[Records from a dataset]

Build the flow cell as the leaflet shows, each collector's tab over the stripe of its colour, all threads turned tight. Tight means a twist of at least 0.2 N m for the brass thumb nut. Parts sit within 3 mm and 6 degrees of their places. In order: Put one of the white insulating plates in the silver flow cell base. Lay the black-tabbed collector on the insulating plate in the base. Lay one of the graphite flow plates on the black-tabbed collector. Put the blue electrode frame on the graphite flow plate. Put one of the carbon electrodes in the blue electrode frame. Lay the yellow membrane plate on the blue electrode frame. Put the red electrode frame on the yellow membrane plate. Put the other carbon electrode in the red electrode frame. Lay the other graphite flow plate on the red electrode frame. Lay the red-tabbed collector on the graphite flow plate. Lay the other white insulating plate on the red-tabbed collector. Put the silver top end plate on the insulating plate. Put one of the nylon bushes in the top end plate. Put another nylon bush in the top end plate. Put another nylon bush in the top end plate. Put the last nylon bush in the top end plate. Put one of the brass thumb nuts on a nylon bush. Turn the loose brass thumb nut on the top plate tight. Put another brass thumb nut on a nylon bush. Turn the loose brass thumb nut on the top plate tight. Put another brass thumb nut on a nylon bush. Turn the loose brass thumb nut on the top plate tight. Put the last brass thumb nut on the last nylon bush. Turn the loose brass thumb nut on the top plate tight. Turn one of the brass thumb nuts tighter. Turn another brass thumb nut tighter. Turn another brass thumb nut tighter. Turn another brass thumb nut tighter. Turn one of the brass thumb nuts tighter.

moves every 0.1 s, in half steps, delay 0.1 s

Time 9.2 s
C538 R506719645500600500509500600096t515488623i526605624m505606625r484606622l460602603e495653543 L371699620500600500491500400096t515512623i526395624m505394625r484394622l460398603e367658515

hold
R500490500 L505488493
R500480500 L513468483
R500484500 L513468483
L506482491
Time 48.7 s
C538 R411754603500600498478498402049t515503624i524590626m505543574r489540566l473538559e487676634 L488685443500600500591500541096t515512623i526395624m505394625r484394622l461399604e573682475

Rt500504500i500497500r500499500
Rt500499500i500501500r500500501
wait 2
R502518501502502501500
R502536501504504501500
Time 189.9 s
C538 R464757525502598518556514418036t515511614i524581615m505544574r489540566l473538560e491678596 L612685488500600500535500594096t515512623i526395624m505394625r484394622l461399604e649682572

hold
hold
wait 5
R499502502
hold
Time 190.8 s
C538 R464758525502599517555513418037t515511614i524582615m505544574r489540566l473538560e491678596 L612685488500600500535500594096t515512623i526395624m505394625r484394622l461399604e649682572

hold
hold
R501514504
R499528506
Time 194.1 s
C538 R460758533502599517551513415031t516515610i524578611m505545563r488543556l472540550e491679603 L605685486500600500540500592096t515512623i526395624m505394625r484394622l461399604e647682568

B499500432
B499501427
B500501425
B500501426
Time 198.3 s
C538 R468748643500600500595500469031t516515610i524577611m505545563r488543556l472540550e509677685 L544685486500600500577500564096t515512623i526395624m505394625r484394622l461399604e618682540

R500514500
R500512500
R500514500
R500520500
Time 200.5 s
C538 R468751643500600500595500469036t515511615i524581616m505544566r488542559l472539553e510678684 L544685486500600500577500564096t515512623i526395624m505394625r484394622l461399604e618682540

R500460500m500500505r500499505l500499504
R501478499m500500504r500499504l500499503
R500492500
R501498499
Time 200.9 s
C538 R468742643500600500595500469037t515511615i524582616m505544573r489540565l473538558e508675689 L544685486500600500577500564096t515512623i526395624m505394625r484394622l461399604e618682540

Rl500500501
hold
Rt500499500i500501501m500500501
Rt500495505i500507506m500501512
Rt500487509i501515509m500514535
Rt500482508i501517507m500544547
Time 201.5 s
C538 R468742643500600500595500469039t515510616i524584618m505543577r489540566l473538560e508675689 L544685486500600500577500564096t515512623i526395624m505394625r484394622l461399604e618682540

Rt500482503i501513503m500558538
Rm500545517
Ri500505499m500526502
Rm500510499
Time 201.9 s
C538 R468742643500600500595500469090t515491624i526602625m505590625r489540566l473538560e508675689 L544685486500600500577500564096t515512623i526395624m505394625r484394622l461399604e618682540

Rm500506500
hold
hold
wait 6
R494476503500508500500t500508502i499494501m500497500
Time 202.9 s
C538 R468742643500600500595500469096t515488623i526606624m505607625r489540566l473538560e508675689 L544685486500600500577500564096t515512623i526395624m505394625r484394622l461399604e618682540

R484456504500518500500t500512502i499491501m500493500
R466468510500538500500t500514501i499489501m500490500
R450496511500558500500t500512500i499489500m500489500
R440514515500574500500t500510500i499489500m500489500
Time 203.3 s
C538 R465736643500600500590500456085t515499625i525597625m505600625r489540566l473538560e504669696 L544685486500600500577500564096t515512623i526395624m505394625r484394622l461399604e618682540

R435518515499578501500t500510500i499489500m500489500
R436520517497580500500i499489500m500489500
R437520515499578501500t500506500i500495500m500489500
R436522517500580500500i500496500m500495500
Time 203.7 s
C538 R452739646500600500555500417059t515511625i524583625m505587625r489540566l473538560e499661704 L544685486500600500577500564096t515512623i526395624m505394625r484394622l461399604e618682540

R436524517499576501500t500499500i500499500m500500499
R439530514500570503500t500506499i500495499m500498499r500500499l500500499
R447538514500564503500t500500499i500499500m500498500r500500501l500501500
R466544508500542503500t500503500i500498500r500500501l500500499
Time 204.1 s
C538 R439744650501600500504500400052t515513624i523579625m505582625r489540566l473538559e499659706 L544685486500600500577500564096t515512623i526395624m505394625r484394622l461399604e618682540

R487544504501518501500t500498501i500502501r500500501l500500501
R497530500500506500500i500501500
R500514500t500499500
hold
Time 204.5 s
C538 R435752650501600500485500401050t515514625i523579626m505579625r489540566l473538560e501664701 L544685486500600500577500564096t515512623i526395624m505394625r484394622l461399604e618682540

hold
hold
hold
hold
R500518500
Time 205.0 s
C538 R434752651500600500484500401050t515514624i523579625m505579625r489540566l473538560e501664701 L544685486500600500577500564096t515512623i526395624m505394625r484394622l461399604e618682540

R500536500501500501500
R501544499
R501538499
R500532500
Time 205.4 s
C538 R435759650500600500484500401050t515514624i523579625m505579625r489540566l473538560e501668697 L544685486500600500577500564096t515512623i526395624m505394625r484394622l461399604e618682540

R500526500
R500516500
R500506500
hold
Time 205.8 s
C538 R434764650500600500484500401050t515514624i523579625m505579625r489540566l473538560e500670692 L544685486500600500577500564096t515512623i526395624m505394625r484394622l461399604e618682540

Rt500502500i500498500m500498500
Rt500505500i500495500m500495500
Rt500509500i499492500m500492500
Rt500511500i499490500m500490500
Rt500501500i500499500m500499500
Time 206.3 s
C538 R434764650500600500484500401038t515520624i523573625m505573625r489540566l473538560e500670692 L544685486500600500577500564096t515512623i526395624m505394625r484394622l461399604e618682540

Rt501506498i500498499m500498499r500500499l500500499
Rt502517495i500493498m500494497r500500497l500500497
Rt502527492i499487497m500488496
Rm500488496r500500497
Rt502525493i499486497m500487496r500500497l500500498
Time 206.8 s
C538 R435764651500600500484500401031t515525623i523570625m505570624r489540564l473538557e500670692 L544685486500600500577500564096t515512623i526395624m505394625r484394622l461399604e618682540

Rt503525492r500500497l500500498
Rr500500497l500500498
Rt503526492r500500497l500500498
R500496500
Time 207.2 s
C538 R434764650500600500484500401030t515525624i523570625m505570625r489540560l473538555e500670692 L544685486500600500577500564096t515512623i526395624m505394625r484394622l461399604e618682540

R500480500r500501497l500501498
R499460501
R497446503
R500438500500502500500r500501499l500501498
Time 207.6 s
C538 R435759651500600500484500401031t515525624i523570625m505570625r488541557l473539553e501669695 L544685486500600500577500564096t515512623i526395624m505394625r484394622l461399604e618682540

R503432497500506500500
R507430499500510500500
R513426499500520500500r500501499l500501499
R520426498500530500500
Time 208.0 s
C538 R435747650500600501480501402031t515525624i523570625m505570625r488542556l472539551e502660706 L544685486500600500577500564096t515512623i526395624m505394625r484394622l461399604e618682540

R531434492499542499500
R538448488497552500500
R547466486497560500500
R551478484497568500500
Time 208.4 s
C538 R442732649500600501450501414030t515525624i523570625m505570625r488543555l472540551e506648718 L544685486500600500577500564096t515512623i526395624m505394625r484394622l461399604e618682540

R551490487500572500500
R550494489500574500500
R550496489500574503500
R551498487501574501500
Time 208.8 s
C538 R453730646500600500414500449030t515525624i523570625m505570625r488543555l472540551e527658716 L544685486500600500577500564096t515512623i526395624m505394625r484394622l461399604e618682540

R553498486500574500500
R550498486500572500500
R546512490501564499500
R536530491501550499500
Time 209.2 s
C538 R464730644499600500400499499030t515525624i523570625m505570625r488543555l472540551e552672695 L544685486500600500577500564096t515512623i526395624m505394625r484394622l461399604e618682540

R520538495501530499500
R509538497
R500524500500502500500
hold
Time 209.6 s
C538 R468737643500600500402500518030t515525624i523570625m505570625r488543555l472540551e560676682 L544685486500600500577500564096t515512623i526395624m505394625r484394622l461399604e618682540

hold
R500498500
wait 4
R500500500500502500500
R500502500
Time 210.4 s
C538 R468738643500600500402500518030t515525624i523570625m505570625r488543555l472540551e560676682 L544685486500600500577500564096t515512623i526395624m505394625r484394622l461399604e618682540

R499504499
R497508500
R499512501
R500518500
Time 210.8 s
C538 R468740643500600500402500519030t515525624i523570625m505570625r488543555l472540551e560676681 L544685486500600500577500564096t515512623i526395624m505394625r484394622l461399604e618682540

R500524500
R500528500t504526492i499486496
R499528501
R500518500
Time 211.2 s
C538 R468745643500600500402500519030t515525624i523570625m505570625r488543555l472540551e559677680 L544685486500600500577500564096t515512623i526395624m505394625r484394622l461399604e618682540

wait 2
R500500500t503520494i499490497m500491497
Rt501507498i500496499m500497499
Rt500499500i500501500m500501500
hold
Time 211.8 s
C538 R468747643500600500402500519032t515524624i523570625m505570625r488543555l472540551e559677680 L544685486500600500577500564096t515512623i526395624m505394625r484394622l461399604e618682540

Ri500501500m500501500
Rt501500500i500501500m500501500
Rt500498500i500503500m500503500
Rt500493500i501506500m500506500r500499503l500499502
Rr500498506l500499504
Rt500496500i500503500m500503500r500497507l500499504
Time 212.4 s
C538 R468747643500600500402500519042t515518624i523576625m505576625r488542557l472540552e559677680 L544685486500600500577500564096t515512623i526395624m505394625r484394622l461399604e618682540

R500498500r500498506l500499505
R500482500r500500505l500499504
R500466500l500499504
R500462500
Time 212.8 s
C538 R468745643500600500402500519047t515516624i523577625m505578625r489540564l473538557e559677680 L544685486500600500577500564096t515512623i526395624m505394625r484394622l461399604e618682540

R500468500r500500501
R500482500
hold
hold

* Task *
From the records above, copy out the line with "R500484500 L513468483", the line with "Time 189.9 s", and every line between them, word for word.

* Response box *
R500484500 L513468483
L506482491
Time 48.7 s
C538 R411754603500600498478498402049t515503624i524590626m505543574r489540566l473538559e487676634 L488685443500600500591500541096t515512623i526395624m505394625r484394622l461399604e573682475

Rt500504500i500497500r500499500
Rt500499500i500501500r500500501
wait 2
R502518501502502501500
R502536501504504501500
Time 189.9 s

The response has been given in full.